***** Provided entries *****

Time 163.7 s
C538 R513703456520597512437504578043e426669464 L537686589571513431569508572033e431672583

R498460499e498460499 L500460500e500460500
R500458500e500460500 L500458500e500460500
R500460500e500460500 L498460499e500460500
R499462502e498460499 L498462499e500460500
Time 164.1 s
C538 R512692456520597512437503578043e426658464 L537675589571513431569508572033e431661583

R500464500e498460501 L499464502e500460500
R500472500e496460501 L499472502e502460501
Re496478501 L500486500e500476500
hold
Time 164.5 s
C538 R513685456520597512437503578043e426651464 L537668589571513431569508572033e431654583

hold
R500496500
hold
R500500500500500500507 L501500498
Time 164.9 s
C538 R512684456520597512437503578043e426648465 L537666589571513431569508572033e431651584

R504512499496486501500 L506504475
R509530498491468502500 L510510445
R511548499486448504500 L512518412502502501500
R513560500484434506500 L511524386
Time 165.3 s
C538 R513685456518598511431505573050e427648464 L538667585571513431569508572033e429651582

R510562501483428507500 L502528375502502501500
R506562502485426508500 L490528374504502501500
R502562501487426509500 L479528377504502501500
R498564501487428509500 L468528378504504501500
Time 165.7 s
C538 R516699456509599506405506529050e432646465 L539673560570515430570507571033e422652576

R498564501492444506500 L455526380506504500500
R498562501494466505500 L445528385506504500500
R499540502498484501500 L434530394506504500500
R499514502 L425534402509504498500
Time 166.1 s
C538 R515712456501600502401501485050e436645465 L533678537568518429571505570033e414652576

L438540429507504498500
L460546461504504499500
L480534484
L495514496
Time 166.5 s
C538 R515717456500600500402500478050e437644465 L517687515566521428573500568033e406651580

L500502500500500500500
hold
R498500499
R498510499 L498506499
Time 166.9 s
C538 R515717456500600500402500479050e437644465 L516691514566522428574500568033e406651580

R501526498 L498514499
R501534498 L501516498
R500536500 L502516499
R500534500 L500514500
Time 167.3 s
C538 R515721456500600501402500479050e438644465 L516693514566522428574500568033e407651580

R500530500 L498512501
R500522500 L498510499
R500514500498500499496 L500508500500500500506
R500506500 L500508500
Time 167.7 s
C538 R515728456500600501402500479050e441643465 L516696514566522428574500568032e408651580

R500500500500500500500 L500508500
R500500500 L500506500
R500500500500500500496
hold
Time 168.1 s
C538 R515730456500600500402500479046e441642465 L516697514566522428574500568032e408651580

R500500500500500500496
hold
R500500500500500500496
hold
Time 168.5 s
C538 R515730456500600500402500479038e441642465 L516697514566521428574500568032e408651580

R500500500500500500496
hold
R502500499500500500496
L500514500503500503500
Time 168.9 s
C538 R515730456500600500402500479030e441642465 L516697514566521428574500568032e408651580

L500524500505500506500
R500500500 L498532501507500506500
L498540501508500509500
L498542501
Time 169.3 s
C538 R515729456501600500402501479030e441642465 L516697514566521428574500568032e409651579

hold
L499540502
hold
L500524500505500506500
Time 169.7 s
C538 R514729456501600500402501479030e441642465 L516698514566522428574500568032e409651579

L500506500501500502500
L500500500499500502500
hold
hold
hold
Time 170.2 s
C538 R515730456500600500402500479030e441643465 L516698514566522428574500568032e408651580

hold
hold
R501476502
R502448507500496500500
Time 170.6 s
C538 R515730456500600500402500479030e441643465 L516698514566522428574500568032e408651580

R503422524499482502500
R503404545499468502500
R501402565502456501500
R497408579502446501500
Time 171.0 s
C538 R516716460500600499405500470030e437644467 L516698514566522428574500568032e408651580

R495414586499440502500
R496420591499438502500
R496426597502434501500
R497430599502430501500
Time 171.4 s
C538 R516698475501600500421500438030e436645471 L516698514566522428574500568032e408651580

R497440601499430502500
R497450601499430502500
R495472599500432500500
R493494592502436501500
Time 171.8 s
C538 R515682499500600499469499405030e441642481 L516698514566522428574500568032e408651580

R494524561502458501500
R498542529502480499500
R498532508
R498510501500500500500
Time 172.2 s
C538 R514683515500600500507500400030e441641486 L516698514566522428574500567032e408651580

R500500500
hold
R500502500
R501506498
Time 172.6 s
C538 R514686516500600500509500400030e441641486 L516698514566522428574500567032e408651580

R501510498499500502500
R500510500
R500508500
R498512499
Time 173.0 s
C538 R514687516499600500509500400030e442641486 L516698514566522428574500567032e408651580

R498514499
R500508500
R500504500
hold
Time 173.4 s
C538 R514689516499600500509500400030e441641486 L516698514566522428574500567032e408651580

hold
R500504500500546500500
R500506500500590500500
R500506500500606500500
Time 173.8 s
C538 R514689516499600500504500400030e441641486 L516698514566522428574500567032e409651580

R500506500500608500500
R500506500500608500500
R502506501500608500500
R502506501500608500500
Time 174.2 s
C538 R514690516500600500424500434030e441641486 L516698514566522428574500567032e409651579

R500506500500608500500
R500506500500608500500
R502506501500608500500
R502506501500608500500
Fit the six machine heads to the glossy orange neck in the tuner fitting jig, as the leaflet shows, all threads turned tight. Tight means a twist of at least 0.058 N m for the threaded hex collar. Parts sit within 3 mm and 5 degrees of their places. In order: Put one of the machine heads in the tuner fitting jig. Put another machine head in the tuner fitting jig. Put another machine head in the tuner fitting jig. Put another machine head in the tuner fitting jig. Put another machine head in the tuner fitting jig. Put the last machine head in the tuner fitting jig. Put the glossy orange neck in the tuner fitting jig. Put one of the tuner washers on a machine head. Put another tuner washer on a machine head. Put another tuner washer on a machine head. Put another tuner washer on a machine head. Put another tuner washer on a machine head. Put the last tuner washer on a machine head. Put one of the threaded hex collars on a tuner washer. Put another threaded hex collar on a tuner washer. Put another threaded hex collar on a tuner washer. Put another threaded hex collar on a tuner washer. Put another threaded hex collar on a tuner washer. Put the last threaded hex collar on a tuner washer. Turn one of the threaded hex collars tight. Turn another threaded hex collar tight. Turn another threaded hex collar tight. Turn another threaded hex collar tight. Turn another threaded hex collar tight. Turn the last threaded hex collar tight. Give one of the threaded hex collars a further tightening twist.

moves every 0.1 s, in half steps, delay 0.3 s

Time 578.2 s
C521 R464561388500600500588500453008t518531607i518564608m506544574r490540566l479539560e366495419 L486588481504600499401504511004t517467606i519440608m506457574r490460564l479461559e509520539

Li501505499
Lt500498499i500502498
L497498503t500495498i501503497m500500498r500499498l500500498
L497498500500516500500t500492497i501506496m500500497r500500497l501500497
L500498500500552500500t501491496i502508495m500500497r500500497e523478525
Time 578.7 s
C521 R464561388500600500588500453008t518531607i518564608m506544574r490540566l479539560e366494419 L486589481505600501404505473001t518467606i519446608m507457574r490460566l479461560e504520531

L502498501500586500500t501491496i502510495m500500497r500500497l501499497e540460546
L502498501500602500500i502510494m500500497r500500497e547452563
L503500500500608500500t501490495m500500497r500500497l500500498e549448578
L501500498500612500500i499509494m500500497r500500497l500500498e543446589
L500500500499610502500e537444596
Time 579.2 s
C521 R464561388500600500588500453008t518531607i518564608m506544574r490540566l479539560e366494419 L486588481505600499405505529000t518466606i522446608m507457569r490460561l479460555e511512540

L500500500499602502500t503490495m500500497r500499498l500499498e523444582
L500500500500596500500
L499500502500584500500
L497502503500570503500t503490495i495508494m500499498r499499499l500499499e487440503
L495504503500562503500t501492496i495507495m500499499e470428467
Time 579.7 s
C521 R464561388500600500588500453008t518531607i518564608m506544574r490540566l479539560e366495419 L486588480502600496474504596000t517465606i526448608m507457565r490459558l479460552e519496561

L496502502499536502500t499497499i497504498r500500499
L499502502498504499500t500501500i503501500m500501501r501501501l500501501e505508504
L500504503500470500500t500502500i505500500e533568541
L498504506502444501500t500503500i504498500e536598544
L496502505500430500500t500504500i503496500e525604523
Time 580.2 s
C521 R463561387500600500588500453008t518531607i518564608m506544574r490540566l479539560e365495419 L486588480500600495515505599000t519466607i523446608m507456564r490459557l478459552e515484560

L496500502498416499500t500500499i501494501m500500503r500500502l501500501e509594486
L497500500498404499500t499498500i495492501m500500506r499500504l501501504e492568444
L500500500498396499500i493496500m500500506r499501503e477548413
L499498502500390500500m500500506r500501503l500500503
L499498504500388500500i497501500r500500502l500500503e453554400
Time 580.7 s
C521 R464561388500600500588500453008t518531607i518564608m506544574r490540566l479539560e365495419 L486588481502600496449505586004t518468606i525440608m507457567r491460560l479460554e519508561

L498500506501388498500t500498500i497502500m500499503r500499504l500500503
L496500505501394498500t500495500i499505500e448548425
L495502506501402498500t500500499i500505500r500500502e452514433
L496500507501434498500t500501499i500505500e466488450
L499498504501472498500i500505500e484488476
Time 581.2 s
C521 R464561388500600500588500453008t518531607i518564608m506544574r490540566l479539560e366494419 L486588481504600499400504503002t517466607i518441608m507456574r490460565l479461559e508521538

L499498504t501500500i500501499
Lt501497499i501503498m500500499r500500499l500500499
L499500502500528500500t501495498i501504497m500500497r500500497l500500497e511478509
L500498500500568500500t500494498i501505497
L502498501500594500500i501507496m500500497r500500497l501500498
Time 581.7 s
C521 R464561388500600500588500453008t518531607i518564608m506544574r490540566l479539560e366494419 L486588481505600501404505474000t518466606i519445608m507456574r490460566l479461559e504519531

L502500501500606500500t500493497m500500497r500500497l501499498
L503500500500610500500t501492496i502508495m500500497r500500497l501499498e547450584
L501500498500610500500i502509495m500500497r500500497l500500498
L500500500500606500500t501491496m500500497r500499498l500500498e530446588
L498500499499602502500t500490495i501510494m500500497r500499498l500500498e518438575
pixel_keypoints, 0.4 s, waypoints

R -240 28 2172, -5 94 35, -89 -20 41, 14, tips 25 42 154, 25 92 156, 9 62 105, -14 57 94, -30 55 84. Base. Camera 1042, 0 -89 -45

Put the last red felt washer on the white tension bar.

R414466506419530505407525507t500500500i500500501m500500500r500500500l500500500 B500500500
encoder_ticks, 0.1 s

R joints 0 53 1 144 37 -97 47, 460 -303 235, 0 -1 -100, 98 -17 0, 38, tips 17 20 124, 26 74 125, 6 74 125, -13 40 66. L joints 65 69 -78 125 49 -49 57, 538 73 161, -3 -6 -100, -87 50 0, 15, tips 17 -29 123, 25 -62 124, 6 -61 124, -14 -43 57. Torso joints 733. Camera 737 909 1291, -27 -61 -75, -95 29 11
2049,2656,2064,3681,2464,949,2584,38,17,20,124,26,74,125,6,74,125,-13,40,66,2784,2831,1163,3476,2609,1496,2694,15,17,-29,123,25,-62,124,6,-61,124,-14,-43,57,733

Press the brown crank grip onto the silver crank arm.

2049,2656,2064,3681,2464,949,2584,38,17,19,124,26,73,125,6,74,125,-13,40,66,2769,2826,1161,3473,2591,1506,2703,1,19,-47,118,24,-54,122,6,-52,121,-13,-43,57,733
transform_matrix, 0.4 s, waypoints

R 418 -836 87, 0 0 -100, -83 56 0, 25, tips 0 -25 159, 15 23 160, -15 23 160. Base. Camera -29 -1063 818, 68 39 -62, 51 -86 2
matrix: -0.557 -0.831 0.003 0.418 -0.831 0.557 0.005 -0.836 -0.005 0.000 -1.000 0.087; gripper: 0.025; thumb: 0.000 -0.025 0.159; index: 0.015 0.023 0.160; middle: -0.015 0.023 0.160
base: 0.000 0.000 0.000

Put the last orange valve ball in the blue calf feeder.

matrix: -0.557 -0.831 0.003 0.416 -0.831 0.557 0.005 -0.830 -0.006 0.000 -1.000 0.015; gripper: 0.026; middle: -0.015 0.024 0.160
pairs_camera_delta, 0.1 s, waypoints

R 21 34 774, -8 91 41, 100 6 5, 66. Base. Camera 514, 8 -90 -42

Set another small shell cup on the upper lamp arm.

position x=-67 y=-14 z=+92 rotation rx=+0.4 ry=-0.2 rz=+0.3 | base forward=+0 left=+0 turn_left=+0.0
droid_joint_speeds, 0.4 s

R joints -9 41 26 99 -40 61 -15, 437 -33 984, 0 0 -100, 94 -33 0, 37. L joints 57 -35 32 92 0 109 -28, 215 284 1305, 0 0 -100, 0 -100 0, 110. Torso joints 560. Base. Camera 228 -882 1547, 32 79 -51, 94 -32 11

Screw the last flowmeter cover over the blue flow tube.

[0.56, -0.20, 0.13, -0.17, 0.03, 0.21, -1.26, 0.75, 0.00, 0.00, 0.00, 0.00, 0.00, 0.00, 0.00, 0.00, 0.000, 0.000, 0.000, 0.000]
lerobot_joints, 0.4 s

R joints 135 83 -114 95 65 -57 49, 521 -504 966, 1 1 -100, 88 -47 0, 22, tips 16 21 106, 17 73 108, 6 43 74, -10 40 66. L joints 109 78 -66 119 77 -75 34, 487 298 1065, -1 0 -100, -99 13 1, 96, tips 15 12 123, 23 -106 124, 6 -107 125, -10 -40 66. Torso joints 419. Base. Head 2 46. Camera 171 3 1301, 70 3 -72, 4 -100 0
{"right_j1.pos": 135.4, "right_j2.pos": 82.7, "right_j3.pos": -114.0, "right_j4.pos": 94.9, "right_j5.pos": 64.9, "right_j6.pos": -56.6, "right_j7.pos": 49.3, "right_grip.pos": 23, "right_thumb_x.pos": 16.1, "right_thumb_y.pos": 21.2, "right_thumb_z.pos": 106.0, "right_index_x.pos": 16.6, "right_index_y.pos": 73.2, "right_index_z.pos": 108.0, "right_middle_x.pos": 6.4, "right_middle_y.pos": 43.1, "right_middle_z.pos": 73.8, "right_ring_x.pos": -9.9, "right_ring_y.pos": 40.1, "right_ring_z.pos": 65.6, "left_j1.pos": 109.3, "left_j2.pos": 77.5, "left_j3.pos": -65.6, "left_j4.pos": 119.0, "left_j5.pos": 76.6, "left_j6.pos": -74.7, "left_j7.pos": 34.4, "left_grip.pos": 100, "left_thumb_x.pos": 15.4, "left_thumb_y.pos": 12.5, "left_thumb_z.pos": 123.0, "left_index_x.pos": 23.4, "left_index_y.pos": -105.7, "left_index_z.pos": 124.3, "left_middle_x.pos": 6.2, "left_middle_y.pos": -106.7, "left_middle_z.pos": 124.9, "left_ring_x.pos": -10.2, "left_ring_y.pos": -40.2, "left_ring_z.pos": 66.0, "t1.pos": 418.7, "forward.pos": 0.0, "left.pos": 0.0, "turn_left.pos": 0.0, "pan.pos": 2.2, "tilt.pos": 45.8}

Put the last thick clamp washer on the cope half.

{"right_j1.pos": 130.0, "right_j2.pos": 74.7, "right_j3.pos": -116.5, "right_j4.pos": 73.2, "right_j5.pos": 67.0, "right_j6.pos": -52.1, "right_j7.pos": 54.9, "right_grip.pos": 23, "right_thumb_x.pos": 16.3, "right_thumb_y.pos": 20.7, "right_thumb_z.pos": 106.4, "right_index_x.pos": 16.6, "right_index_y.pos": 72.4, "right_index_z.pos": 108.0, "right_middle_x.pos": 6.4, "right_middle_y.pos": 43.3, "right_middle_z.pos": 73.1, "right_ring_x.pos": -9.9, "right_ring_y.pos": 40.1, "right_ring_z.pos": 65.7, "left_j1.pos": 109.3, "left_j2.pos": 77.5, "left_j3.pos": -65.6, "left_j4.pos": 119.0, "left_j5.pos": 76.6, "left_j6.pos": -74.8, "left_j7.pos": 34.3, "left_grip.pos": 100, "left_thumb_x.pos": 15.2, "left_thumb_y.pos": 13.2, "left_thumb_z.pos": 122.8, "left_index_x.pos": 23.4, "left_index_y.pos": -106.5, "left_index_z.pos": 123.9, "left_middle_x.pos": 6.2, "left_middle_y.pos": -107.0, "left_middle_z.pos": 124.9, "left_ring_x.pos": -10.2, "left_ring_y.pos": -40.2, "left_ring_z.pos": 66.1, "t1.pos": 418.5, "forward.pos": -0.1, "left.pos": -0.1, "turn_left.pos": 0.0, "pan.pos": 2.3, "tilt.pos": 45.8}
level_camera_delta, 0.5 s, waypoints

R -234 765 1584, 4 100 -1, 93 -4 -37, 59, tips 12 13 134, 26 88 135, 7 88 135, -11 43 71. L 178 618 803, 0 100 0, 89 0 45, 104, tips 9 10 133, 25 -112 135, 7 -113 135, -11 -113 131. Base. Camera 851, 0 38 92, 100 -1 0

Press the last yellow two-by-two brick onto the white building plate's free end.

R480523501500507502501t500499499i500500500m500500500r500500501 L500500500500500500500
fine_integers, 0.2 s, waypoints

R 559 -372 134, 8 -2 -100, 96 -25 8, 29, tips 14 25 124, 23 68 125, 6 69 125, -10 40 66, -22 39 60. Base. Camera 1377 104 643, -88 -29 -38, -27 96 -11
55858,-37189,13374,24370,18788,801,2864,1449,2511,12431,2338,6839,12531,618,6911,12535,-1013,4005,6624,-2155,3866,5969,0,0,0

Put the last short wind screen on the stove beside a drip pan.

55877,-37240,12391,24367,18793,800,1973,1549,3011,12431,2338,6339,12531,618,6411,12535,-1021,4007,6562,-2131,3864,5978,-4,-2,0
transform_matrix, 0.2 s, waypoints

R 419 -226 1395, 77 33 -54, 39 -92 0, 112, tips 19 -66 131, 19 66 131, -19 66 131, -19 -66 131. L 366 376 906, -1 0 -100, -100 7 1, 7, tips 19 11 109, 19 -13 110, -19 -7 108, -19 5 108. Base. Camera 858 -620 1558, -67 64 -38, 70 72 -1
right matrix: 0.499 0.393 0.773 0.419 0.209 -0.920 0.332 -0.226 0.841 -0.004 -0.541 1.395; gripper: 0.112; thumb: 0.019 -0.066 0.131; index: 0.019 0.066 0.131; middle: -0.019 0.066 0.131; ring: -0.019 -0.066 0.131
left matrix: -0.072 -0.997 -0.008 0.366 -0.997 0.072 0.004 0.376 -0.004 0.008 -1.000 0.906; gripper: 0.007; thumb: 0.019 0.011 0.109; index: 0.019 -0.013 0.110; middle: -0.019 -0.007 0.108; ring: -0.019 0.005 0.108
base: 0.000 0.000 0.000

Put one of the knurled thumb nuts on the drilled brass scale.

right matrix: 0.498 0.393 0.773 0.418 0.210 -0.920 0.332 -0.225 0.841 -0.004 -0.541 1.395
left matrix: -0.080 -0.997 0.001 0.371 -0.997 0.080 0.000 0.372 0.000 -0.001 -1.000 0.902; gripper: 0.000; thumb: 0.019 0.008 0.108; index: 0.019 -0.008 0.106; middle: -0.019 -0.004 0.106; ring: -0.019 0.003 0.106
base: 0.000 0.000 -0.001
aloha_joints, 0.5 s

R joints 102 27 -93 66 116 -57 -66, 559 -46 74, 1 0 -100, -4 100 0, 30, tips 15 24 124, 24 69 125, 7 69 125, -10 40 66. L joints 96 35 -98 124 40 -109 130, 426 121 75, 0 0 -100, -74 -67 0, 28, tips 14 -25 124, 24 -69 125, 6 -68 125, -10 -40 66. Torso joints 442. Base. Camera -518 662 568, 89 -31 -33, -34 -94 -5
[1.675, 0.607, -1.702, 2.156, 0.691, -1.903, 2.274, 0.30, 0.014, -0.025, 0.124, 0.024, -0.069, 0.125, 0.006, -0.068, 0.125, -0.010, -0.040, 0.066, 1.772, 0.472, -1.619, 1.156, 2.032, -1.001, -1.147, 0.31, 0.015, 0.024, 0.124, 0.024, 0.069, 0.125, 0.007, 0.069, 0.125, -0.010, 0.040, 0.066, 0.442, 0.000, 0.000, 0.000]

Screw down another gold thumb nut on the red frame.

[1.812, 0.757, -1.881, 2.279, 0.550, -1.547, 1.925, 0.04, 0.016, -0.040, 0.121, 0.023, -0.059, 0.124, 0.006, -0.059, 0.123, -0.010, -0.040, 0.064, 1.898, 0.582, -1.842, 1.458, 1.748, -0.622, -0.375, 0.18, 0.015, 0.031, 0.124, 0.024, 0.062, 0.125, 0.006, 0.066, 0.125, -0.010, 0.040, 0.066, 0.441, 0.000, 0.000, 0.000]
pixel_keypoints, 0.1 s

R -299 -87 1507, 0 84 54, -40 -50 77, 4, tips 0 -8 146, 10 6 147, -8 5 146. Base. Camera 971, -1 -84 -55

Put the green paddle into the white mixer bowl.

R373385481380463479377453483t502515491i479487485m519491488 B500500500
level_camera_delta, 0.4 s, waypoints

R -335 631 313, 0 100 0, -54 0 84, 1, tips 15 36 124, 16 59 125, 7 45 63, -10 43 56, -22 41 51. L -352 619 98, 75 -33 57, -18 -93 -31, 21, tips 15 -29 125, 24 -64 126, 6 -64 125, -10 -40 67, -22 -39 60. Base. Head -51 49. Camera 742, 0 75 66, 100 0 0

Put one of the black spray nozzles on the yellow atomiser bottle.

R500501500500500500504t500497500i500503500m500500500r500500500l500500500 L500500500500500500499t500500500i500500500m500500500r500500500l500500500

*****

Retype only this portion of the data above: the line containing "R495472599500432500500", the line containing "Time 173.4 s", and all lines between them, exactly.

R495472599500432500500
R493494592502436501500
Time 171.8 s
C538 R515682499500600499469499405030e441642481 L516698514566522428574500568032e408651580

R494524561502458501500
R498542529502480499500
R498532508
R498510501500500500500
Time 172.2 s
C538 R514683515500600500507500400030e441641486 L516698514566522428574500567032e408651580

R500500500
hold
R500502500
R501506498
Time 172.6 s
C538 R514686516500600500509500400030e441641486 L516698514566522428574500567032e408651580

R501510498499500502500
R500510500
R500508500
R498512499
Time 173.0 s
C538 R514687516499600500509500400030e442641486 L516698514566522428574500567032e408651580

R498514499
R500508500
R500504500
hold
Time 173.4 s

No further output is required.